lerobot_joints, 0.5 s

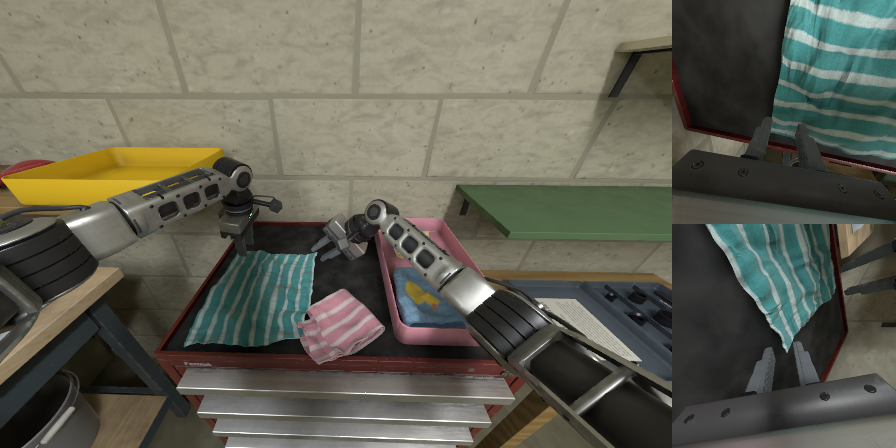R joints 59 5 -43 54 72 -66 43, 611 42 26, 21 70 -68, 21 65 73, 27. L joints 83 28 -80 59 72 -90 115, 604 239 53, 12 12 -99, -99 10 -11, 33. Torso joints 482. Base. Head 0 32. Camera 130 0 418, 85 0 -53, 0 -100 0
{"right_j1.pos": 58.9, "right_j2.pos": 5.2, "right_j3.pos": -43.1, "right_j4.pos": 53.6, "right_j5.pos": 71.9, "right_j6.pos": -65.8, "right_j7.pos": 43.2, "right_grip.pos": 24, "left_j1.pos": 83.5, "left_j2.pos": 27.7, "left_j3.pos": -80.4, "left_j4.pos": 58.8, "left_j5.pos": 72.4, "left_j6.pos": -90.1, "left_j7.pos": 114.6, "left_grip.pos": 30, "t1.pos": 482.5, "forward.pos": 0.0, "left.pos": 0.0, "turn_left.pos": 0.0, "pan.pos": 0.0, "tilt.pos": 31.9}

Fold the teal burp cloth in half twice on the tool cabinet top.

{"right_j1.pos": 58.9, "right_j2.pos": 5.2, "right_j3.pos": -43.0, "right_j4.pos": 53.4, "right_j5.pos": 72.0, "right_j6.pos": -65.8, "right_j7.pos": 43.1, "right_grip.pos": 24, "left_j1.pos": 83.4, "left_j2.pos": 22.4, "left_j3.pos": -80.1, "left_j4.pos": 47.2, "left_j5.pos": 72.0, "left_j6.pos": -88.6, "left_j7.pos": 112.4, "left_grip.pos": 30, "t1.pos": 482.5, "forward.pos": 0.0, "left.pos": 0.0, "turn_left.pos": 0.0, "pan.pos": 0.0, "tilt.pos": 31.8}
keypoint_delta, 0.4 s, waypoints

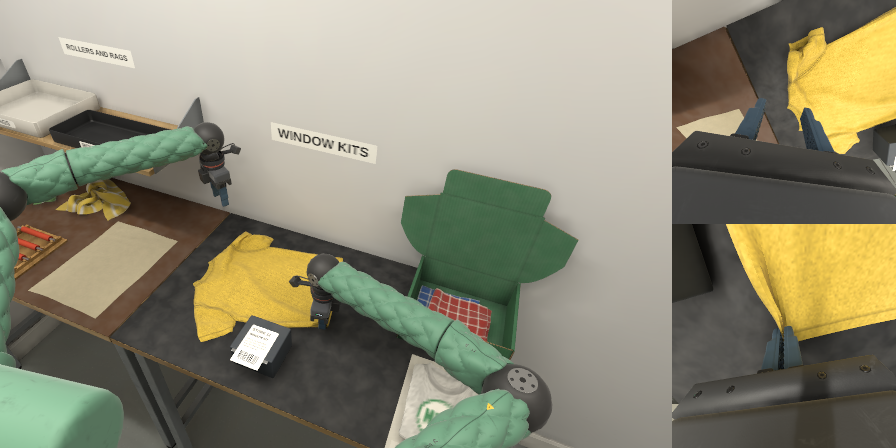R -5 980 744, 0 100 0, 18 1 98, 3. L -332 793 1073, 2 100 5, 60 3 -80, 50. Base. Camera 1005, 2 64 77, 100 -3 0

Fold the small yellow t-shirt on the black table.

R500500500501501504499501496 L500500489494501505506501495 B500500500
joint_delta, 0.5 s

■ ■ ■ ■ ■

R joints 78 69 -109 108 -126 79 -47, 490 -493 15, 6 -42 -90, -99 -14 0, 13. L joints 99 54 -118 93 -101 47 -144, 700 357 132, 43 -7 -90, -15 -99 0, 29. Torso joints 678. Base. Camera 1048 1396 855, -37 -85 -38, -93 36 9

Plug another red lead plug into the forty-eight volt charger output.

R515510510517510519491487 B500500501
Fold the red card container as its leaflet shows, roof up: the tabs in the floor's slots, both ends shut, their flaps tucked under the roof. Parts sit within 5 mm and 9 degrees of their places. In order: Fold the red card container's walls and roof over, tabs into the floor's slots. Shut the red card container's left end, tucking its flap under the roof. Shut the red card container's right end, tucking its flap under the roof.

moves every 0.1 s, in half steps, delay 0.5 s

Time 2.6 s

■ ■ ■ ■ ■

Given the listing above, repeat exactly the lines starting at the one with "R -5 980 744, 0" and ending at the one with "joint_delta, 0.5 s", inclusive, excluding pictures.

R -5 980 744, 0 100 0, 18 1 98, 3. L -332 793 1073, 2 100 5, 60 3 -80, 50. Base. Camera 1005, 2 64 77, 100 -3 0

Fold the small yellow t-shirt on the black table.

R500500500501501504499501496 L500500489494501505506501495 B500500500
joint_delta, 0.5 s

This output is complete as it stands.